1. Integration Resistance
Cause: The AI industry is currently optimized for LLM “patching” (RLHF, safety fine‑tuning, classifier stacks). A full architectural shift toward invariant‑based governance may face resistance because it requires rethinking existing pipelines and deployment workflows.
Mitigation: Design QGI as a plug‑in supervisor layer that intercepts reasoning traces without replacing or retraining existing models. This lowers adoption friction and allows QGI to integrate into current infrastructures as an add‑on rather than a paradigm shift.
2. Complexity Paradox
Cause: In attempting to simplify AI ethics into universal “gravity‑like” invariants, the system may become too rigid to handle the nuance, ambiguity, and contextual flexibility required for natural language reasoning.

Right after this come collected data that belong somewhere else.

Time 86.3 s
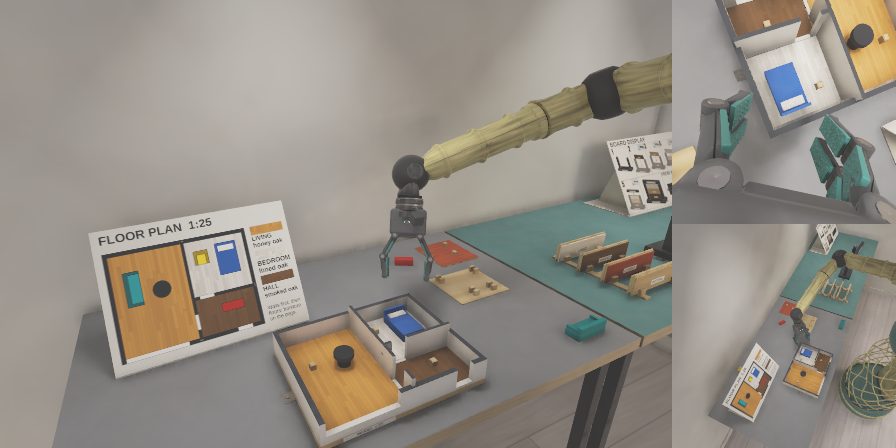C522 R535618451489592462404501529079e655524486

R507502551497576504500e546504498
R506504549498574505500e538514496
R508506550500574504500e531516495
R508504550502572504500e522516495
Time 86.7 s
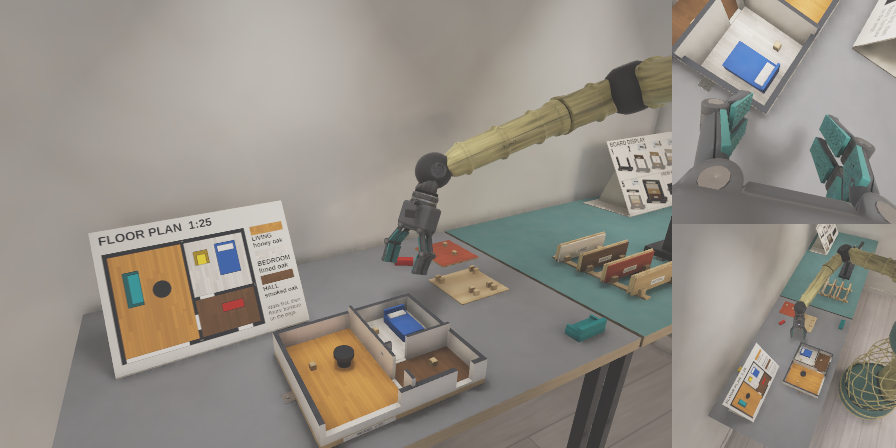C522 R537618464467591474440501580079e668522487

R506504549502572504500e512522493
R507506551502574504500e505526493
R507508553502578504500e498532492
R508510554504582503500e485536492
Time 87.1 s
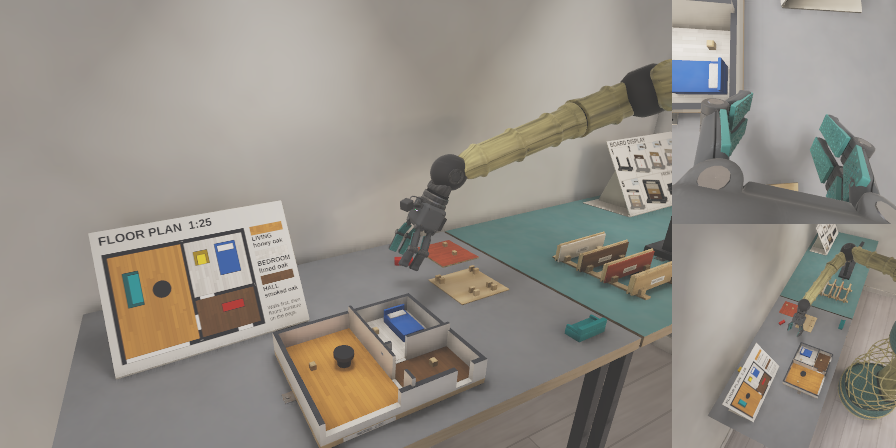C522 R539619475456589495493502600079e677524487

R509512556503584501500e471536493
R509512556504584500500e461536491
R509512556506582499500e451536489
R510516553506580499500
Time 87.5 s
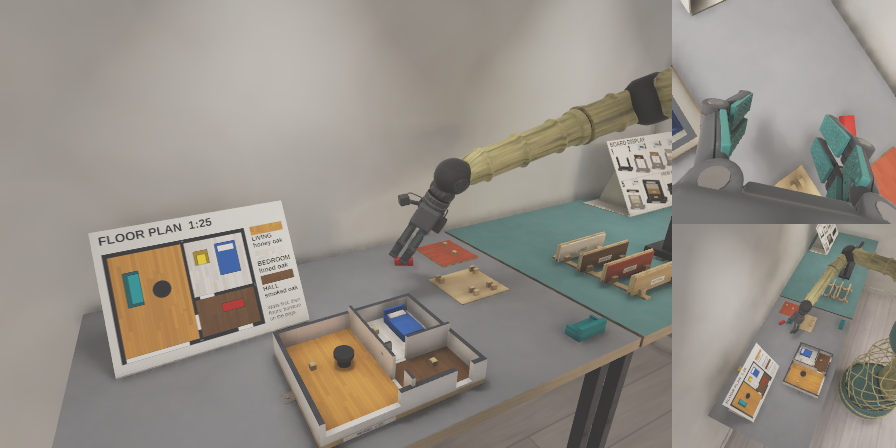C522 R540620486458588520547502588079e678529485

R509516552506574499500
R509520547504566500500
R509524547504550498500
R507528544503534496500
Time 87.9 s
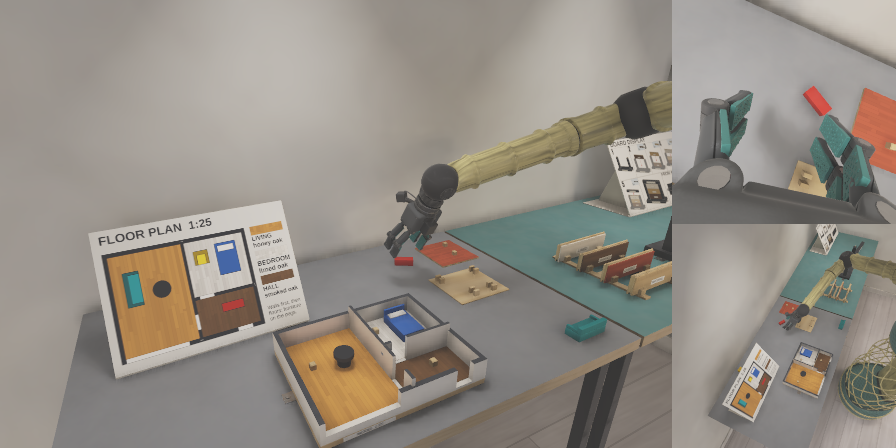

Mitigation: Use a Hybrid‑Logic architecture where QGI provides deterministic guardrails and constraint enforcement, while the underlying LLM retains responsibility for creative, contextual, and linguistic interpretation. This preserves flexibility while ensuring safety.
3. Edge Cases Not Considered Enough
Cause: Early versions of the invariant engine may fail on rare or adversarial edge cases that were not anticipated during initial design. These failures could produce false positives (blocking safe actions) or false negatives (allowing unsafe ones), making it difficult to evaluate QGI’s reliability.
Mitigation: Adopt a progressive stress‑testing approach, starting with simple synthetic tasks and gradually introducing adversarial, ambiguous, and high‑variance scenarios. Each failure becomes a data point for refining the invariants, improving the evaluation logic, and expanding the edge‑case library. This ensures that early gaps strengthen the system rather than undermine it.
I am just beginning the fundraising process for QGI, and this Manifund project is the first public funding request for the prototype and validation phase. Until now, all work on the QGI architecture — including the full invariant design, tiered governance structure, and implementation‑ready diagrams — has been self‑funded.
This project represents the transition from privately developed research to community‑supported empirical testing. The goal is to build the first working prototype and generate the initial validation results needed for collaboration with major AI labs and research institutions.